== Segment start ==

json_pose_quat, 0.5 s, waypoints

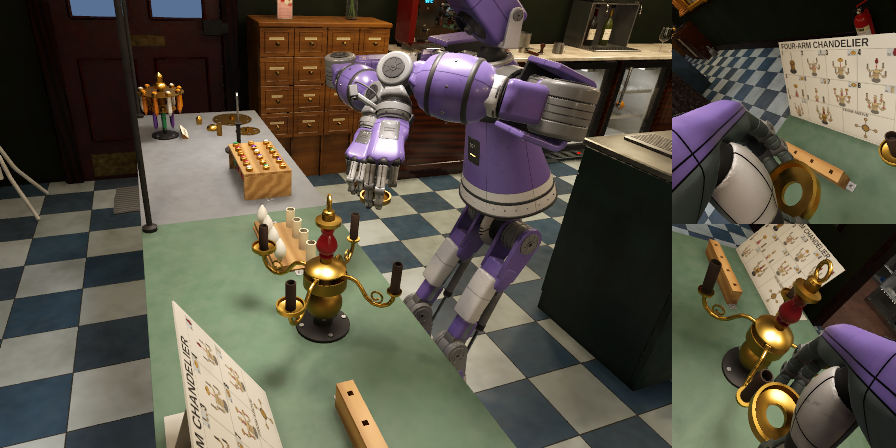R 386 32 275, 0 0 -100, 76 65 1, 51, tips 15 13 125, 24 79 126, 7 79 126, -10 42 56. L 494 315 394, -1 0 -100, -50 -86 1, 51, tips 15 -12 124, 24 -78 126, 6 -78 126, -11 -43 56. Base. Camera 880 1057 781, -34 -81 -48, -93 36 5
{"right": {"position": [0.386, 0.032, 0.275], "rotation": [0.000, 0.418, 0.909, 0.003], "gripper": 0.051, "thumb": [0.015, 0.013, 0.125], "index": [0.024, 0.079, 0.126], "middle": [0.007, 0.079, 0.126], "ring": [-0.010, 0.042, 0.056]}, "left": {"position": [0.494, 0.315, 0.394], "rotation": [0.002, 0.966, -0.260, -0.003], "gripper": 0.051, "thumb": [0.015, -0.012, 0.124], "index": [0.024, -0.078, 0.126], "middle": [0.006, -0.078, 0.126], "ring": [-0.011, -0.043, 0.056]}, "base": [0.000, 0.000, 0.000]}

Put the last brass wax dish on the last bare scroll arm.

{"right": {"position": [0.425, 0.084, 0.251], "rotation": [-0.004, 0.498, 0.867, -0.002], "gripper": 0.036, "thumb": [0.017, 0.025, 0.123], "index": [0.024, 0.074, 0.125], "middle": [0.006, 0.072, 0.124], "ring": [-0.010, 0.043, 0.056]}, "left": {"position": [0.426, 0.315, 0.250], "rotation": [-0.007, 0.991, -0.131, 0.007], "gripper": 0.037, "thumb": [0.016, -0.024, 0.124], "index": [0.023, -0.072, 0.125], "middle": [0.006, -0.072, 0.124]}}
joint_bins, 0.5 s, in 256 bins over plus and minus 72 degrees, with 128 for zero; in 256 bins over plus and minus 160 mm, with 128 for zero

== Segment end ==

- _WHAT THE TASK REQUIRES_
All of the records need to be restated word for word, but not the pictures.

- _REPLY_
json_pose_quat, 0.5 s, waypoints

R 386 32 275, 0 0 -100, 76 65 1, 51, tips 15 13 125, 24 79 126, 7 79 126, -10 42 56. L 494 315 394, -1 0 -100, -50 -86 1, 51, tips 15 -12 124, 24 -78 126, 6 -78 126, -11 -43 56. Base. Camera 880 1057 781, -34 -81 -48, -93 36 5
{"right": {"position": [0.386, 0.032, 0.275], "rotation": [0.000, 0.418, 0.909, 0.003], "gripper": 0.051, "thumb": [0.015, 0.013, 0.125], "index": [0.024, 0.079, 0.126], "middle": [0.007, 0.079, 0.126], "ring": [-0.010, 0.042, 0.056]}, "left": {"position": [0.494, 0.315, 0.394], "rotation": [0.002, 0.966, -0.260, -0.003], "gripper": 0.051, "thumb": [0.015, -0.012, 0.124], "index": [0.024, -0.078, 0.126], "middle": [0.006, -0.078, 0.126], "ring": [-0.011, -0.043, 0.056]}, "base": [0.000, 0.000, 0.000]}

Put the last brass wax dish on the last bare scroll arm.

{"right": {"position": [0.425, 0.084, 0.251], "rotation": [-0.004, 0.498, 0.867, -0.002], "gripper": 0.036, "thumb": [0.017, 0.025, 0.123], "index": [0.024, 0.074, 0.125], "middle": [0.006, 0.072, 0.124], "ring": [-0.010, 0.043, 0.056]}, "left": {"position": [0.426, 0.315, 0.250], "rotation": [-0.007, 0.991, -0.131, 0.007], "gripper": 0.037, "thumb": [0.016, -0.024, 0.124], "index": [0.023, -0.072, 0.125], "middle": [0.006, -0.072, 0.124]}}
joint_bins, 0.5 s, in 256 bins over plus and minus 72 degrees, with 128 for zero; in 256 bins over plus and minus 160 mm, with 128 for zero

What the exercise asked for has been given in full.